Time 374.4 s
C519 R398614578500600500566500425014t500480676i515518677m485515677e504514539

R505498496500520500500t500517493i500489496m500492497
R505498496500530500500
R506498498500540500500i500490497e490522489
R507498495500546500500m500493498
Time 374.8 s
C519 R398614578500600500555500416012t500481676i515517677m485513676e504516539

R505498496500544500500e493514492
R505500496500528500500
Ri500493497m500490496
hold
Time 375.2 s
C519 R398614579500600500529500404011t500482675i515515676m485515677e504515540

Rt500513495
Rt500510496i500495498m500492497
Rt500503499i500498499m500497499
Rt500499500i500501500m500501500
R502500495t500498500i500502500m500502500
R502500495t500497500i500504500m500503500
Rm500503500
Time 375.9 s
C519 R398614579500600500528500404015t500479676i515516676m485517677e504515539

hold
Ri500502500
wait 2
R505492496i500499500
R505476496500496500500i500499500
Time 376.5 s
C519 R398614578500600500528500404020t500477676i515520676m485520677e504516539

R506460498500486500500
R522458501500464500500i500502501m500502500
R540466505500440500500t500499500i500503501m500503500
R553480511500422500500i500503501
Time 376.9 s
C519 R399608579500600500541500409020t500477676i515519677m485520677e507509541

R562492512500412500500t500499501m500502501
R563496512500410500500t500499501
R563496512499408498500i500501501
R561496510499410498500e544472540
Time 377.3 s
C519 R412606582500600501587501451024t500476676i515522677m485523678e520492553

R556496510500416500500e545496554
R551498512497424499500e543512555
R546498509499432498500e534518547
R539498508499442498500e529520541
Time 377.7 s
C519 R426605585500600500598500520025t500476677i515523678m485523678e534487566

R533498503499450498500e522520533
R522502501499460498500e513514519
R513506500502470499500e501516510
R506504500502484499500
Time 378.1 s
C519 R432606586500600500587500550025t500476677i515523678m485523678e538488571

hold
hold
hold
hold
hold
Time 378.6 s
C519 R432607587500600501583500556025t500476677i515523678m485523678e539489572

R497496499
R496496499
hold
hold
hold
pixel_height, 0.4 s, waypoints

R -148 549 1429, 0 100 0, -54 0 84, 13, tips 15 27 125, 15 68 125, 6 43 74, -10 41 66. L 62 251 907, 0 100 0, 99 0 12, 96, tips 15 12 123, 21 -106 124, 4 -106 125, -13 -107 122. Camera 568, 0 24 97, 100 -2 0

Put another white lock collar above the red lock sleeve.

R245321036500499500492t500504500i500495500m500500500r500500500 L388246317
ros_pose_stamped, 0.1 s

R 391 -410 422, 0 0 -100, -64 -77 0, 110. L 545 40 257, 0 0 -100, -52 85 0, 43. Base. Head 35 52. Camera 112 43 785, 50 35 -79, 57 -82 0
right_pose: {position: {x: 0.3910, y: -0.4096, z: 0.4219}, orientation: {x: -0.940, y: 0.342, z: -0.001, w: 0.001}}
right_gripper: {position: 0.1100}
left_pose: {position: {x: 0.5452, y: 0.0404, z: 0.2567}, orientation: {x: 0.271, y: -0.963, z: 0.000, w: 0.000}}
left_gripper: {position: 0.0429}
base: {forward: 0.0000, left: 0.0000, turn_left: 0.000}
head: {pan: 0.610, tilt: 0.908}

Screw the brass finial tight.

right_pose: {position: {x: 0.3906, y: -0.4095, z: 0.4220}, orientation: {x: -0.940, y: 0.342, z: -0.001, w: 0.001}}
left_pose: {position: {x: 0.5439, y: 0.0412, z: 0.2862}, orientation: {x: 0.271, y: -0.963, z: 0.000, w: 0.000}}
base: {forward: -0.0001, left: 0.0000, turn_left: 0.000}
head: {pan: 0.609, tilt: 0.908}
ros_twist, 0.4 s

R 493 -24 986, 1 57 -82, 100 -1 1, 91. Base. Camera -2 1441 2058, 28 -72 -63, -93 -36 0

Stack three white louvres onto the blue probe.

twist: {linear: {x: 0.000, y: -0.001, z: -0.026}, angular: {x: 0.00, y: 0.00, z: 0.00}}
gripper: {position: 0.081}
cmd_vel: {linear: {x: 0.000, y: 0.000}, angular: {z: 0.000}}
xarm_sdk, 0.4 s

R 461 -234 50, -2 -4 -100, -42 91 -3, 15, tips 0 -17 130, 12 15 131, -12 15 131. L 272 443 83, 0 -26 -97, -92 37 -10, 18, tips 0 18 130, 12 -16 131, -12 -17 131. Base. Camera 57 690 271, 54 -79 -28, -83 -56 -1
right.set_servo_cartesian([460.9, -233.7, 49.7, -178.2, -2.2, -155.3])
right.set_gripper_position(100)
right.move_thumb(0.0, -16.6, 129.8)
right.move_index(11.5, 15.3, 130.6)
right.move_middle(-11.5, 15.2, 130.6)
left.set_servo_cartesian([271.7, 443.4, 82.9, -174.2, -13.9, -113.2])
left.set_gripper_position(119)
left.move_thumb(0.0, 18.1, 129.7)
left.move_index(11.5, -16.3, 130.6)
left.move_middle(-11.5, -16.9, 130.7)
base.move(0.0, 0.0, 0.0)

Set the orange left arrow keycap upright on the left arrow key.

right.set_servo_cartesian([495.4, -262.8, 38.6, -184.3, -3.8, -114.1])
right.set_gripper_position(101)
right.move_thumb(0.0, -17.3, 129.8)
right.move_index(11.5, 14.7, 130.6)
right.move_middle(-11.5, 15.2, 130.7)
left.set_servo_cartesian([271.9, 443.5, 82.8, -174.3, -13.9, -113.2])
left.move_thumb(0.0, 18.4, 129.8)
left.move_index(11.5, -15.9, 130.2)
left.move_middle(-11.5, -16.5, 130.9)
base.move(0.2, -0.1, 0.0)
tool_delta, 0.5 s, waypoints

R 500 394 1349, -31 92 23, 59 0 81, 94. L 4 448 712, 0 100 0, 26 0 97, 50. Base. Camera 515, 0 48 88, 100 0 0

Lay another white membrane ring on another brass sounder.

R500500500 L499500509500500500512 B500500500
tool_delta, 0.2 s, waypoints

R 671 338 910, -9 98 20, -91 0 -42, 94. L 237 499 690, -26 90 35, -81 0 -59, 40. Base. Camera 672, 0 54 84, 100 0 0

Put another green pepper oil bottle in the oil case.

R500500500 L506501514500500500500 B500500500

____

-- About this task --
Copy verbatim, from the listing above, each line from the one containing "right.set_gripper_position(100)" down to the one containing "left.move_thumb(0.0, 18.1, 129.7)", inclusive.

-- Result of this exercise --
right.set_gripper_position(100)
right.move_thumb(0.0, -16.6, 129.8)
right.move_index(11.5, 15.3, 130.6)
right.move_middle(-11.5, 15.2, 130.6)
left.set_servo_cartesian([271.7, 443.4, 82.9, -174.2, -13.9, -113.2])
left.set_gripper_position(119)
left.move_thumb(0.0, 18.1, 129.7)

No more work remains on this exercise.